What model to use with repeated measures of count data with a factor and a covariate?

Question

My design involves three dependent variables. They are count data: frequencies of certain words used in a 20-min conversation. They're also repeated measure: the same subjects engaged in three 20-min conversations on three different topics and the use of certain words were counted alongside other variables. There is a factor of 2 levels and a covariate (IQ). My sample size is small (25) and there is an unequal number of subjects between the levels (13 and 12).
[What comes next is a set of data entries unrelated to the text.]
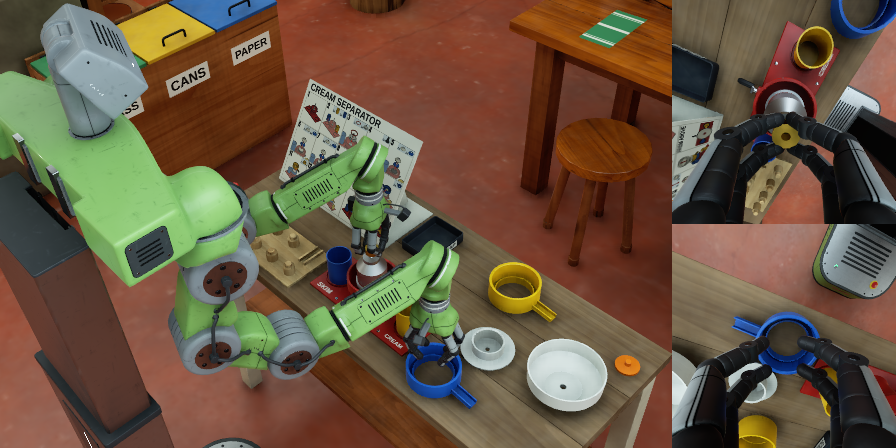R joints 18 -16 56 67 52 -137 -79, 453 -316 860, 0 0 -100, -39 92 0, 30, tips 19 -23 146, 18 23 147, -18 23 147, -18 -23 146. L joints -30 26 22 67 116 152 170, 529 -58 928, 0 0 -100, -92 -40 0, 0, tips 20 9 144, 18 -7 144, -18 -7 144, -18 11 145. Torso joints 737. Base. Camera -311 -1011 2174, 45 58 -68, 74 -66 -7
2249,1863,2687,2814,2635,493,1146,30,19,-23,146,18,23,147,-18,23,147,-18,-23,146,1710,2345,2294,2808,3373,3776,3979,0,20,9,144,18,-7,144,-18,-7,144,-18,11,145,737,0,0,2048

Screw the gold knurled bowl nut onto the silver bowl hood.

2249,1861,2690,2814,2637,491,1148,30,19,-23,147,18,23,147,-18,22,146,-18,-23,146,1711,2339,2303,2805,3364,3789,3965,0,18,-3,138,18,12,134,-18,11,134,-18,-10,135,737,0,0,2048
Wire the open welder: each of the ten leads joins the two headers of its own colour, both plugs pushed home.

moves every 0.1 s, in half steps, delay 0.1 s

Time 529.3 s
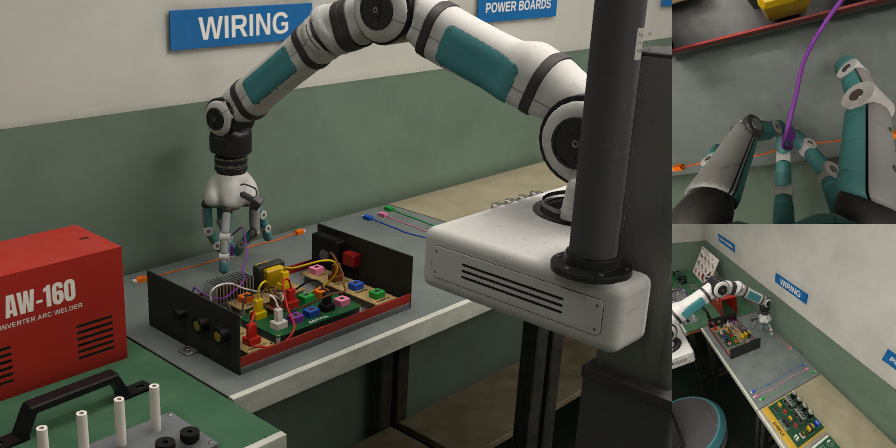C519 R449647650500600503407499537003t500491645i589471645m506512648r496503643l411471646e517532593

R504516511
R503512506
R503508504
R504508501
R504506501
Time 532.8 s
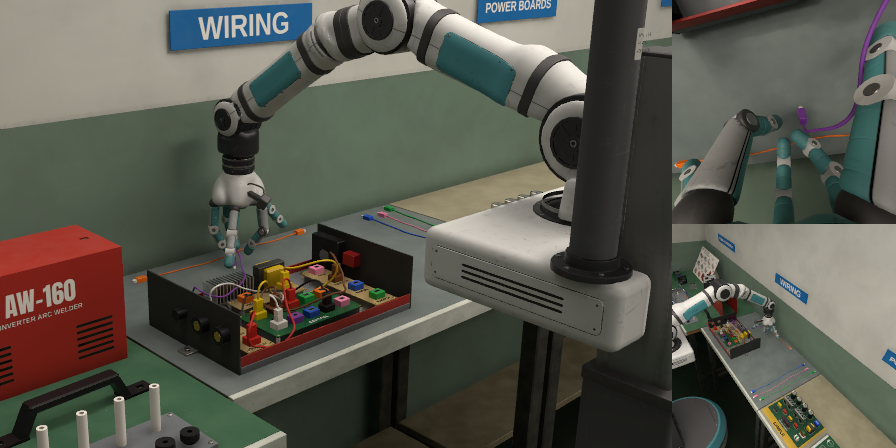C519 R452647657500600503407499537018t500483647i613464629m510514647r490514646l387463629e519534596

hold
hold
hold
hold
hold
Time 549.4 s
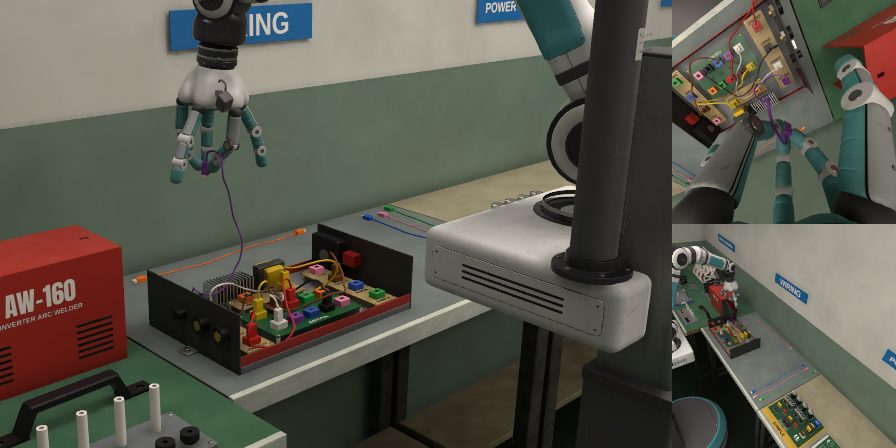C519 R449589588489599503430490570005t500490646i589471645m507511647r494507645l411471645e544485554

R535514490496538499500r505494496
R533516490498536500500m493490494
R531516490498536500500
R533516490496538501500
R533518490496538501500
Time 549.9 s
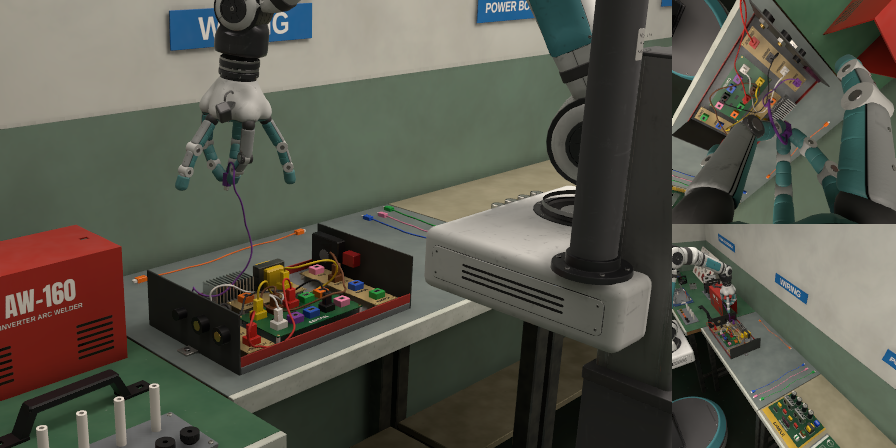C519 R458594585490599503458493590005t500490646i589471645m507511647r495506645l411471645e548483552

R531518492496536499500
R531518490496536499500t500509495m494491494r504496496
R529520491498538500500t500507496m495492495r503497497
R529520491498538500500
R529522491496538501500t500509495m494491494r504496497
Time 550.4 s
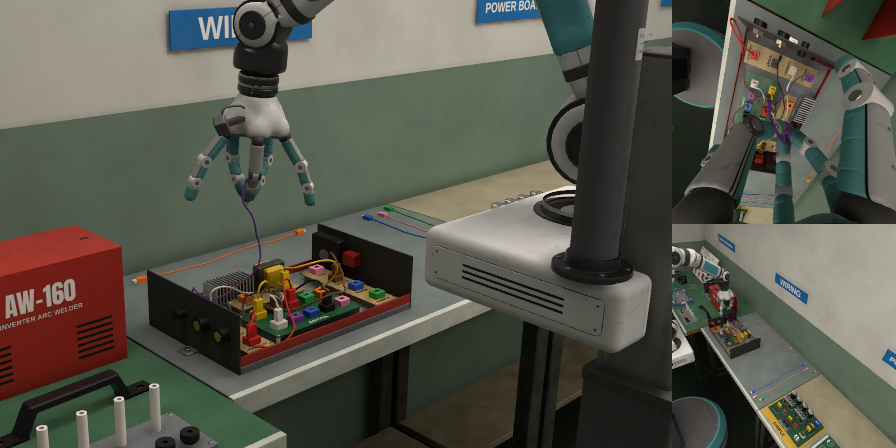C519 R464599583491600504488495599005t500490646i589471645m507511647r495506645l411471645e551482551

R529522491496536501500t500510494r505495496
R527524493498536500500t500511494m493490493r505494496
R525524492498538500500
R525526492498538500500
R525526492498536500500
I've done a ton of online search and gone through a dozen of stats books but didn't find an appropriate model (I probably have missed something in my search). I think I am looking for a mixed design ANCOVA for count data (mixed effects negative binomial regression perhaps?). Any suggestions?

Answer 1

This sounds like a repeated measures version of shared frailty models. From what you, say, mixed effects negative binomial or mixed effects Poisson models sound like they would be very reasonable. I.e. you would at a minimum have a random subject effect, a random outcome effect (for the type of thing you are measuring) that would not yet reflect whether two records are from the same conversation, which you could do by numbering conversations across subjects and adding a random conversation effect. To use the notation of the lme4 R package: glmer(count ~ (1|subject)+(1|outcome)+(1|conversation) + factor(something) + IQ, family=poisson(link = "log")).

Answer 2

Correct, you wouldn't find much on models with multiple dependent variables based on "count data." However, let's slice and dice what you are doing to break it down to a simpler idea, and then see if your goal can be accomplished.

I commonly only use the term count data when I have categorical data, such as what is used in a chi-squared test. For an IQ example, this would be like a 2-by-2 table with 2 columns (low IQ, high IQ), and 2 rows (treated, control) with the counts representing the number of subjects (mice, patients) with the given characteristics in the four categories. This type of analysis would be done if you said, "there is only count data for the 4 categories, and there are no averages and standard deviations of anything."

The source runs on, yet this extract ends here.